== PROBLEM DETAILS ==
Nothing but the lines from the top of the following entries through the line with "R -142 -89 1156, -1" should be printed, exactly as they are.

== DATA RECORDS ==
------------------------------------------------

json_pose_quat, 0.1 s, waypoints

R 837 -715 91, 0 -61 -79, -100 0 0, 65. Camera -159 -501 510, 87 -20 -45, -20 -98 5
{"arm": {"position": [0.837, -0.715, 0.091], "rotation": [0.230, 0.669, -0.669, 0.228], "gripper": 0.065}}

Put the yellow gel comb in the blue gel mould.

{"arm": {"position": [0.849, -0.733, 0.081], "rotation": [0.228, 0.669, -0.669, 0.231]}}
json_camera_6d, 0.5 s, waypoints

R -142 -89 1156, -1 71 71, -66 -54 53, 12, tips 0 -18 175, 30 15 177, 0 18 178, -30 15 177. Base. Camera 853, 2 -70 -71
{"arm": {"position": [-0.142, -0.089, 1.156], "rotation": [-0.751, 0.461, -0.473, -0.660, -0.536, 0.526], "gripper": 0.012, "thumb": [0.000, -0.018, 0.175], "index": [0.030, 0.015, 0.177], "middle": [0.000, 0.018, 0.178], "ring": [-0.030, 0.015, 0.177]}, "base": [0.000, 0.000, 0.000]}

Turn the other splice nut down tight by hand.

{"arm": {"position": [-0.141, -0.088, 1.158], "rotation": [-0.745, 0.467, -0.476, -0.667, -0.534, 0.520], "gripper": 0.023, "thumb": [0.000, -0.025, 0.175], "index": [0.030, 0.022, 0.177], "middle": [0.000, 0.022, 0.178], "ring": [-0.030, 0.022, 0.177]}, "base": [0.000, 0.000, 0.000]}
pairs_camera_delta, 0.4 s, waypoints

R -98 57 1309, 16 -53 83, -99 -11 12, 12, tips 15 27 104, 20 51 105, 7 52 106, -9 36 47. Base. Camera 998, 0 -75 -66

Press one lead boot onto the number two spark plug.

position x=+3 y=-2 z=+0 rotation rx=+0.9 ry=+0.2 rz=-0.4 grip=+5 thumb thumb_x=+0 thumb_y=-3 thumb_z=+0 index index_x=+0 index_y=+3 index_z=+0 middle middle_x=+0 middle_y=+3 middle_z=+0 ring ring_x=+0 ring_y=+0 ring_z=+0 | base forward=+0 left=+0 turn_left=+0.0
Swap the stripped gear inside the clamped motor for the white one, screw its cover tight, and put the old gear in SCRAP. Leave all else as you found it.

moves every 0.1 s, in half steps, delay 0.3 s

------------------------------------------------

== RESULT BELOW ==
json_pose_quat, 0.1 s, waypoints

R 837 -715 91, 0 -61 -79, -100 0 0, 65. Camera -159 -501 510, 87 -20 -45, -20 -98 5
{"arm": {"position": [0.837, -0.715, 0.091], "rotation": [0.230, 0.669, -0.669, 0.228], "gripper": 0.065}}

Put the yellow gel comb in the blue gel mould.

{"arm": {"position": [0.849, -0.733, 0.081], "rotation": [0.228, 0.669, -0.669, 0.231]}}
json_camera_6d, 0.5 s, waypoints

R -142 -89 1156, -1 71 71, -66 -54 53, 12, tips 0 -18 175, 30 15 177, 0 18 178, -30 15 177. Base. Camera 853, 2 -70 -71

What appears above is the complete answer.